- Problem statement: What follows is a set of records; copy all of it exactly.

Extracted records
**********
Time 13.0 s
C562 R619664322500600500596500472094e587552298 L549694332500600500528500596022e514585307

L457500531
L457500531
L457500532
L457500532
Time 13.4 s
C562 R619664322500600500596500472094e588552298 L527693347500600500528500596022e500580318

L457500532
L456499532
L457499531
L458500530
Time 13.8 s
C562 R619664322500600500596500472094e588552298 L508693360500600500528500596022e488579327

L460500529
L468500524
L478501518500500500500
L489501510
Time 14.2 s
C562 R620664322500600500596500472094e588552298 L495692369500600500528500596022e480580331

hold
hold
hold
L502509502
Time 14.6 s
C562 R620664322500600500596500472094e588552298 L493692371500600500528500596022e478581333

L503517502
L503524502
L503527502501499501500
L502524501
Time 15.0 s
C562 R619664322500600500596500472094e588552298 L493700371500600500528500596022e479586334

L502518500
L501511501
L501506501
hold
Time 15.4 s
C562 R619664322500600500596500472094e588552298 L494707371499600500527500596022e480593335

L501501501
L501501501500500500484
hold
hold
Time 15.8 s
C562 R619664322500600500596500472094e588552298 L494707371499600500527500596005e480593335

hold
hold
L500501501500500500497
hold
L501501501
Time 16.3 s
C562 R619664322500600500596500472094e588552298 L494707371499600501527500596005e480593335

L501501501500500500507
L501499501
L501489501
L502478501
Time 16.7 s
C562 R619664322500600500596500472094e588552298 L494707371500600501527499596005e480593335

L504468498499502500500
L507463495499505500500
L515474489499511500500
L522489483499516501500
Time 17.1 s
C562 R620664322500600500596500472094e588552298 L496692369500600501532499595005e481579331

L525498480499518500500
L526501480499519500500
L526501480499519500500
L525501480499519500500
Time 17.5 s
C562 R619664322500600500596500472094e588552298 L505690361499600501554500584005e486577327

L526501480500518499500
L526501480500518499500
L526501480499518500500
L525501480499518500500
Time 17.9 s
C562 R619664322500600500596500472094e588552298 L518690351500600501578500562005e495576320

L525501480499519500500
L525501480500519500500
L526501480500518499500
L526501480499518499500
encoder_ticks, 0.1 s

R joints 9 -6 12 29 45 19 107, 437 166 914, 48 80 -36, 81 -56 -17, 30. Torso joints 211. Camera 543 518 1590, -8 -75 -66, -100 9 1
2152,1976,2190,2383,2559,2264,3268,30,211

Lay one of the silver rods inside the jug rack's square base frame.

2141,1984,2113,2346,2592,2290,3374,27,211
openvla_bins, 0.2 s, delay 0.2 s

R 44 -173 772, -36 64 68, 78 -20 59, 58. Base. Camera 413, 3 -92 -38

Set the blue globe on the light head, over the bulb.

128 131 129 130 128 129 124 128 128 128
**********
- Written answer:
Time 13.0 s
C562 R619664322500600500596500472094e587552298 L549694332500600500528500596022e514585307

L457500531
L457500531
L457500532
L457500532
Time 13.4 s
C562 R619664322500600500596500472094e588552298 L527693347500600500528500596022e500580318

L457500532
L456499532
L457499531
L458500530
Time 13.8 s
C562 R619664322500600500596500472094e588552298 L508693360500600500528500596022e488579327

L460500529
L468500524
L478501518500500500500
L489501510
Time 14.2 s
C562 R620664322500600500596500472094e588552298 L495692369500600500528500596022e480580331

hold
hold
hold
L502509502
Time 14.6 s
C562 R620664322500600500596500472094e588552298 L493692371500600500528500596022e478581333

L503517502
L503524502
L503527502501499501500
L502524501
Time 15.0 s
C562 R619664322500600500596500472094e588552298 L493700371500600500528500596022e479586334

L502518500
L501511501
L501506501
hold
Time 15.4 s
C562 R619664322500600500596500472094e588552298 L494707371499600500527500596022e480593335

L501501501
L501501501500500500484
hold
hold
Time 15.8 s
C562 R619664322500600500596500472094e588552298 L494707371499600500527500596005e480593335

hold
hold
L500501501500500500497
hold
L501501501
Time 16.3 s
C562 R619664322500600500596500472094e588552298 L494707371499600501527500596005e480593335

L501501501500500500507
L501499501
L501489501
L502478501
Time 16.7 s
C562 R619664322500600500596500472094e588552298 L494707371500600501527499596005e480593335

L504468498499502500500
L507463495499505500500
L515474489499511500500
L522489483499516501500
Time 17.1 s
C562 R620664322500600500596500472094e588552298 L496692369500600501532499595005e481579331

L525498480499518500500
L526501480499519500500
L526501480499519500500
L525501480499519500500
Time 17.5 s
C562 R619664322500600500596500472094e588552298 L505690361499600501554500584005e486577327

L526501480500518499500
L526501480500518499500
L526501480499518500500
L525501480499518500500
Time 17.9 s
C562 R619664322500600500596500472094e588552298 L518690351500600501578500562005e495576320

L525501480499519500500
L525501480500519500500
L526501480500518499500
L526501480499518499500
encoder_ticks, 0.1 s

R joints 9 -6 12 29 45 19 107, 437 166 914, 48 80 -36, 81 -56 -17, 30. Torso joints 211. Camera 543 518 1590, -8 -75 -66, -100 9 1
2152,1976,2190,2383,2559,2264,3268,30,211

Lay one of the silver rods inside the jug rack's square base frame.

2141,1984,2113,2346,2592,2290,3374,27,211
openvla_bins, 0.2 s, delay 0.2 s

R 44 -173 772, -36 64 68, 78 -20 59, 58. Base. Camera 413, 3 -92 -38

Set the blue globe on the light head, over the bulb.

128 131 129 130 128 129 124 128 128 128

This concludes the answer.